New day, new censorship! Attempts to remove books from school and public libraries are on the rise, leaving many librarians and members of the communities they support with a sense of powerlessness. But you are not alone! Learn about ways you can support libraries and combat censorship from experienced activists who have been defending the right to read in their communities. Join a conversation about community organizing and fighting book bans with Cameron Samuels, Banned Books Week Youth Honorary Chair and student activist from Katy, Texas; Jen Cousins and Stephana Ferrell, co-founders of the Florida Freedom to Read Project; and Carolyn Foote, co-founder of Freadom Fighters.
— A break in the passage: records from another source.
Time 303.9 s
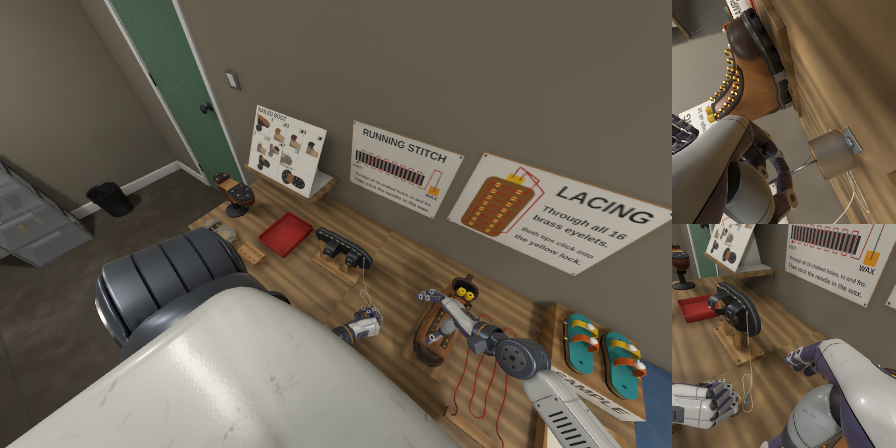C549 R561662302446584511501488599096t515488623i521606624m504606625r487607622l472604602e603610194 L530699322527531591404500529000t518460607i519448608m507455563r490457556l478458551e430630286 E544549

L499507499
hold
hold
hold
This is a webinar to be held tomorrow, Sep 21, 2022, at 1:30 PM Central Time (US and Canada). Here's what that time means across the continent.

Pacific: 11:30 PM
Mountain: 12:30 PM
Eastern: 2:30 PM

Register for the webinar through Zoom.

Registration: https://ala-events.zoom.us/webinar/register/WN_Tlx2eiVJRyCoAWdLWx0c0A

Zoom Privacy Statement: https://explore.zoom.us/en/privacy/

5elenchus
sep 21, 2022, 11:30 am

The trends aren't new, but remain worrisome. My impression continues to be that the "concerns" raised by banners largely are disingenuous. It's not the books or ideas that disturb them, it's certain people whom banners believe they can control and repress (in part) by banning these books.

I'm not planning to read any of the titles highlighted, but continue to read others "like them".

6aspirit
sep 22, 2022, 3:33 pm

>5 elenchus: I suspect that with how many books have been targeted, it's easy to read a banned or challenged without knowing, especially if the books you read have anything in common with last year's Top Ten.

7aspirit
Bewerkt: sep 22, 2022, 3:42 pm

Event Recording: Restricted Access: An American History of Book Banning
held at the New York Public Library yesterday (94 minutes)

https://www.infodocket.com/2022/09/22/video-recording-of-nypl-pen-america-event-...

Featuring:

• André De Shields, reading Toni Morrison
Laurie Halse Anderson, author of the banned book Speak
Farah Jasmine Griffin, author of Read Until You Understand
Whitney Strub, Associate Professor of American Studies and Women’s and Gender Studies at Rutgers University
Amy Werbel, author of Lust on Trial: Censorship and the Rise of American Obscenity in the Age of Anthony Comstock
• Moderator Ali Velshi, host of MSNBC’s Velshi

8aspirit
sep 30, 2022, 4:54 pm

I'm surprised didn't see this Today (Sep 13) video shared or mentioned anywhere within Banned Books Week.

First Lady Jill Biden answered an interviewer's indirect question about "Which books should be in our school libraries?" She asserted, "All books belong in the library. All books. This is America. We don't ban books."